Ethics approval was obtained from the human research ethics committees of the Department of Human Services Victoria, the Royal Australian College of General Practitioners and Southern Health. Data collection occurred between 15 June 2006 and 15 June 2008. After being diagnosed with prediabetes, participants completed pre-test questionnaires (mood, cognitive and behavioural variables), attended their GP for pre-test anthropometric measurements and were referred to the HLC (a 6-month, group-administered diabetes prevention program based on an individualised intervention5). The HLC aims to promote lifestyle changes, increase motivation, and reduce the risk of progression to type 2 diabetes. To ensure standardised delivery, facilitators attended 3-day training on module delivery, assessment, motivational techniques and group processes. In the last HLC session, participants completed postintervention cognitive, mood and behavioural questionnaires and were asked to return to their GP for follow-up anthropometric and biochemical assessments.

Statistical analysis

Repeated-measures 2 (sex) by 2 (culture) analysis of variance was used to assess differences between pre-intervention and postintervention levels of depression, anxiety, and anthropometric, biochemical, cognitive and behavioural variables among participants who completed the HLC. Given the known differences between Chinese and non-Chinese cohorts on metabolic syndrome risk factors,21 the culture variable was based on this distinction.

Pearson correlations were used to examine associations between baseline and postintervention non-adjusted change scores in eating habits, anthropometric and biochemical measures.29 Partial correlations were used to assess associations of baseline measures of mood, behaviour and cognition with follow-up anthropometric, biochemical and psychological measures, controlling for baseline scores on those measures.30 This allowed examination of associations between baseline variables and follow-up outcomes that were not related to respective baseline scores.

Results

There were 185 participants (69 men, 116 women), representing 58% of participants who were referred and met inclusion criteria.21 Ages of participants ranged from 28 to 81 years (mean, 61.96 years; SD, 10.17 years).
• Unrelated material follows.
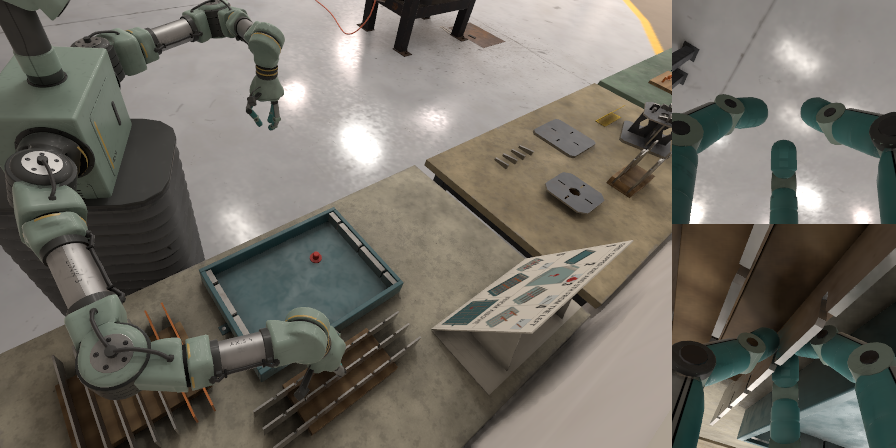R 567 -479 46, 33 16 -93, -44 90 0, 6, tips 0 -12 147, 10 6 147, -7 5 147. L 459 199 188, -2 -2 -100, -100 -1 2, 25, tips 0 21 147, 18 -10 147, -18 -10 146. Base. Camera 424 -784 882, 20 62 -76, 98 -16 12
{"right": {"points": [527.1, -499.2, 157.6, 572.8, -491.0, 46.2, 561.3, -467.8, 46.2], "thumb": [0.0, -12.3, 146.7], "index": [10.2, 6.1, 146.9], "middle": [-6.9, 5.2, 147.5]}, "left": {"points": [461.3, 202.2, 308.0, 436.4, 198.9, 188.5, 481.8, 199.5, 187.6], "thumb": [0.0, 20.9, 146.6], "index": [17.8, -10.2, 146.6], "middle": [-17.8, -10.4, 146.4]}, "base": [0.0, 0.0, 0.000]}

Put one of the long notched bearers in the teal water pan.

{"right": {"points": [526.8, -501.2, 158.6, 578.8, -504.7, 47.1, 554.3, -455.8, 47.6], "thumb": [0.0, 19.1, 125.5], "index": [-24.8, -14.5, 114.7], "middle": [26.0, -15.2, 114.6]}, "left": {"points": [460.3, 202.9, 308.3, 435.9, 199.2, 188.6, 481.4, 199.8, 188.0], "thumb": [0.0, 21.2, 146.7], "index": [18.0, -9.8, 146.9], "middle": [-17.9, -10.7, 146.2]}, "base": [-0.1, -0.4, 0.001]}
The sample was predominantly Anglo-Australian, but included 28 specifically targeted participants from Chinese backgrounds.

At the time of this analysis, 120 participants had completed postintervention 2hrPG and/or FPG tests. There were no significant differences between those who completed postintervention glucose tolerance tests and those who did not on pre-intervention measures of glucose metabolism, BMI, mood, cognitive or healthy eating variables, or on postintervention measures of psychosocial variables. However, those who had not completed the second glucose tolerance test had significantly larger waist circumferences at baseline (F1,153 = 5.31; P < 0.05) and were less active at pre-intervention (F1,150 = 4.09; P < 0.05) than the remainder.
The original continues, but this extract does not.